New Digs!! Moved from Drupal to Mynt!

Wednesday, March 20, 2013 » Amazon, blog, Drupal, EC2, Mynt, S3, static blog

Rants 'N Musings is back, now running on a completely new platform. Formerly, Rants 'N Musings was based on Drupal 6 running on a Linux platform based on Amazon's EC2. The instance was costing me about $80 per month, and required quite a bit of attention.

While Linux systems themselves tend to require very minimal attention, and there is always some degree of routine maintenance. Backups, security patches, and minor adaptive configuration changes are all the minimum baseline maintenance required for any operating system.

Drupal, on the otherhand has proven to be quite a bear to maintain. While I still believe Drupal to be one of the best content management platforms available, the cost as measured by my time, of maintaining it for an individual running a simple blog, at least for me, is way to high.

I considered, briefly, migrating to Blogger or WordPress, but during the decision process, I came across a number of static blog generators (Jekyll, Pelican, Blosxom, Octopress, and Mynt). The more things change, the more they stay the same.

Originally, blogs were written as collections of HTML pages, and published. Early dedicated blogging programs also produced static HTML pages. One would write, generate, and upload to their webserver.

Later on, more sophisticated programs, ranging from simple dedicated blog engines to full-blown sophisticated content management systems became the norm. Most of the most popular blog engines are available as SaaS implementations. Many are also available as software you can host yourself.

The static generators, although they are much less sophisticated than most of the blog and content-management systems out there, have a number of appeals. Static websites are much more secure than any content-management system. They also tend to be faster as generating pages through a heavyweight system such as Drupal requires quite a bit more processing power and time.

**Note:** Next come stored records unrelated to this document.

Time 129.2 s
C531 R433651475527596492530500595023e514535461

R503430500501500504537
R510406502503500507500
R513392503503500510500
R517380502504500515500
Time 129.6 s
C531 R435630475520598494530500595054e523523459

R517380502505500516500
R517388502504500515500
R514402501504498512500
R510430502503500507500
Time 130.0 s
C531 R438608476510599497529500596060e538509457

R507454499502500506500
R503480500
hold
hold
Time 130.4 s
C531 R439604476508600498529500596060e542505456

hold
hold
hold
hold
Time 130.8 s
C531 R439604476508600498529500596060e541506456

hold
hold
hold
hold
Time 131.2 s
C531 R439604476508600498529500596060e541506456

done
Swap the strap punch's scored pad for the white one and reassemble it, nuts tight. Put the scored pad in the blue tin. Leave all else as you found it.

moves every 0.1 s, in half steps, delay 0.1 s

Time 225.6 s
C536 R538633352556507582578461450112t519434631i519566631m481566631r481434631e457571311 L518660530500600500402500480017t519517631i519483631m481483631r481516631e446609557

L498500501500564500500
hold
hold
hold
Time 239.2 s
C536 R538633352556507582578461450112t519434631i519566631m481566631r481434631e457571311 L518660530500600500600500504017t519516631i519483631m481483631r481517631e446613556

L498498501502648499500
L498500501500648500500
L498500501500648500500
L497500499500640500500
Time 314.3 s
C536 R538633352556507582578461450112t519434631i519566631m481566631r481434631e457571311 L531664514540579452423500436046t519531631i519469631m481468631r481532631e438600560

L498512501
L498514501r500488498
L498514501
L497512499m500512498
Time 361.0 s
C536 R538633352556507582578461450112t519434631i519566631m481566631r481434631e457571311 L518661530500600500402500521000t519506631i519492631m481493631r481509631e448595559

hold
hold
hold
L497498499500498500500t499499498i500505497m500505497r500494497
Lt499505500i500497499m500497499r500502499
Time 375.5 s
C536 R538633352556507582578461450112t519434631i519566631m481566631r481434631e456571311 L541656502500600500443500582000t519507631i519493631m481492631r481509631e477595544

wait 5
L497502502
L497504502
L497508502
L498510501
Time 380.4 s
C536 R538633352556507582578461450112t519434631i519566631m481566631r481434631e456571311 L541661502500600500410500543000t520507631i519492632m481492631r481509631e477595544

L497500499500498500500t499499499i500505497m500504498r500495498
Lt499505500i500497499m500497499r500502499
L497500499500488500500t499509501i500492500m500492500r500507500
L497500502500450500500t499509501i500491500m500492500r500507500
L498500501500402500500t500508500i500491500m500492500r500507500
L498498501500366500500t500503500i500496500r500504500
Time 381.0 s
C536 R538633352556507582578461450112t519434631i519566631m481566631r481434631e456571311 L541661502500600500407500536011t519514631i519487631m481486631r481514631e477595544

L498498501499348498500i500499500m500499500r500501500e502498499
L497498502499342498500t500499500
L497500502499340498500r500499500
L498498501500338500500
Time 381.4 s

There's also something to be said for the way it feels. Composition is done in a markdown editor. It's simple. Generation is done by running a python program from the command line. It's simple. It just feels good.

Hosting static webpages is cheap or even free. Traditional website hosting companies range from a few bucks to a few tens of bucks per month. Amazon's S3 can be used at a very low price. Free options exist too, such as hosting pages with Google, Github:pages, or even Dropbox.

Mynt stood out for me as being a work of very simple elegance. It's got enough power to do exactly what I want, without being overly complicated or heavy-weight. It provides a template driven approach to generating static pages. Though use of creative css and HTML layout, I was able to sufficiently reproduce the look and feel of my blog as it looked running on Drupal - without all of the maintenance and expense of hosting.